Um cardápio simples e com qualidade transformou o bacalhau em lascas e a picanha com farofa de ovos em clássicos. ;O tempo é implacável. É ele que mostra o que é ouro e o que é cascalho, e não deixa chance para fazer aventura muito tempo. Vejo com muito otimismo a gastronomia daqui. Tenho convicção de que Brasília vai continuar evoluindo e dentro de não muito tempo será uma referência gourmet nacional;, analisa Francisco.

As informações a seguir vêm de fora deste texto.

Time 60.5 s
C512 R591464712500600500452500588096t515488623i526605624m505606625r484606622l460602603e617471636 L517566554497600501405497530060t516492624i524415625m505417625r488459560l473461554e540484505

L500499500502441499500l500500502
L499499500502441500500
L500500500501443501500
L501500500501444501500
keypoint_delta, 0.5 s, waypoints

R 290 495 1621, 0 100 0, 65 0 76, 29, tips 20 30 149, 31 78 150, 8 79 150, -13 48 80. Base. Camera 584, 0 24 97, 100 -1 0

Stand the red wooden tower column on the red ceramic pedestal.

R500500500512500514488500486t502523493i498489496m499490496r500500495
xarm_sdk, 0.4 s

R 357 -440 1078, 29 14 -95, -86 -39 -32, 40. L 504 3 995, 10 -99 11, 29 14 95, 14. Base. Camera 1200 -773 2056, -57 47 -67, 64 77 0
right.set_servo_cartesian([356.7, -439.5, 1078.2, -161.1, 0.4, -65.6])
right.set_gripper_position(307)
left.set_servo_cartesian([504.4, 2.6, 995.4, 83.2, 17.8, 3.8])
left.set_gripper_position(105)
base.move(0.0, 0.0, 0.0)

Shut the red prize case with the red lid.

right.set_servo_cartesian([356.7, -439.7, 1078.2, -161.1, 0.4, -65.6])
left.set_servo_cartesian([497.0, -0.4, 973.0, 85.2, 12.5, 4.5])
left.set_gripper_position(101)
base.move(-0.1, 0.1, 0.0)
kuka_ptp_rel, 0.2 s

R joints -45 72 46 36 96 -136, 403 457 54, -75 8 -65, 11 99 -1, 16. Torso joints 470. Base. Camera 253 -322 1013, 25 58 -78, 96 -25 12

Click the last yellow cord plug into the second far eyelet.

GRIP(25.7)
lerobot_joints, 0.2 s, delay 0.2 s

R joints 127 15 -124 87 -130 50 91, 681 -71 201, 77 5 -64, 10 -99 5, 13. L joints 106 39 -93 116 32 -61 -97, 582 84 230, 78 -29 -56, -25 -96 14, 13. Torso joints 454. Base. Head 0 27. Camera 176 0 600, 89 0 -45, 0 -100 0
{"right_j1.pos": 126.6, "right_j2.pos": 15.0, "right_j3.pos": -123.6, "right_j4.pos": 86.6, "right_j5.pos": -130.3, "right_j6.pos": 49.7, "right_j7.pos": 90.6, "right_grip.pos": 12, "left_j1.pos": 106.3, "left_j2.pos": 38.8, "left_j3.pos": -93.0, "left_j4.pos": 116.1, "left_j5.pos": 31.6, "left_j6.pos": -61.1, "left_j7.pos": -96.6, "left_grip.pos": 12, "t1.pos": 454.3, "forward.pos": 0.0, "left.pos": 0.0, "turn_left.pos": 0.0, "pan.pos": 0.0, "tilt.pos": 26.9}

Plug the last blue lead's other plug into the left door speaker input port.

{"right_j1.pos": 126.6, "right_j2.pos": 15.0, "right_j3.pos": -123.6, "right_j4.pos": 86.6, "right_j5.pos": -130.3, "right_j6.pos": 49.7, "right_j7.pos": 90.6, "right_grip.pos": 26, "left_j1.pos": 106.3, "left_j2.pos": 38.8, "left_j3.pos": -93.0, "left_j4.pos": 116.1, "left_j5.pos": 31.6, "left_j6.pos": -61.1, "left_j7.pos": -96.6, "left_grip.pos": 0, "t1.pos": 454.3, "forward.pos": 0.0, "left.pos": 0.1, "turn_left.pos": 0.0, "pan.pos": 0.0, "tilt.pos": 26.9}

; Picanha na brasa com farofa de ovos do chef Francisco Ansiliero
Ingredientes
- 1 peça de picanha de 1.200g
- sal a gosto
- 75ml de óleo de girassol
- 75g de manteiga
- 40g de cebola bem picada
- 30g de cebolinha verde picadinha
- 4 ovos
- 1 xícara (chá) de farinha de mandioca artesanal
Preparo da carne
Limpe totalmente a picanha na parte oposta da gordura. Apare o excesso de gordura, se achar conveniente. Corte a picanha em pedaços da mesma espessura. O corte deve ser contra a fibra, pois a facilita a mastigação. Salgue a gosto e coloque a uma distância da brasa viva de forma que não queime, mas também não "chore" (se diz que a picanha chora quando o calor é pouco e o sumo da carne forma algo como gotículas de água). Neste caso, a carne ficará murcha e dura. A carne, mesmo quando bem passada, deve permanecer úmida e suculenta.
Preparo da farofa
Coloque o óleo de girassol para aquecer numa panela de ferro. Mantendo o fogo lato, coloque a cebola e a cebolinha. Mexa até murcharem. Acrescente a manteiga. Numa vasilha à parte, ponha os ovos com clara e gema e misture bem. Coloque sal a gosto, adicione-os à frigideira e mexa até ficarem bem passados. Acrescente a xícara de farinha e mexa bem. Acerte o ponto do sal e sirva imediatamente.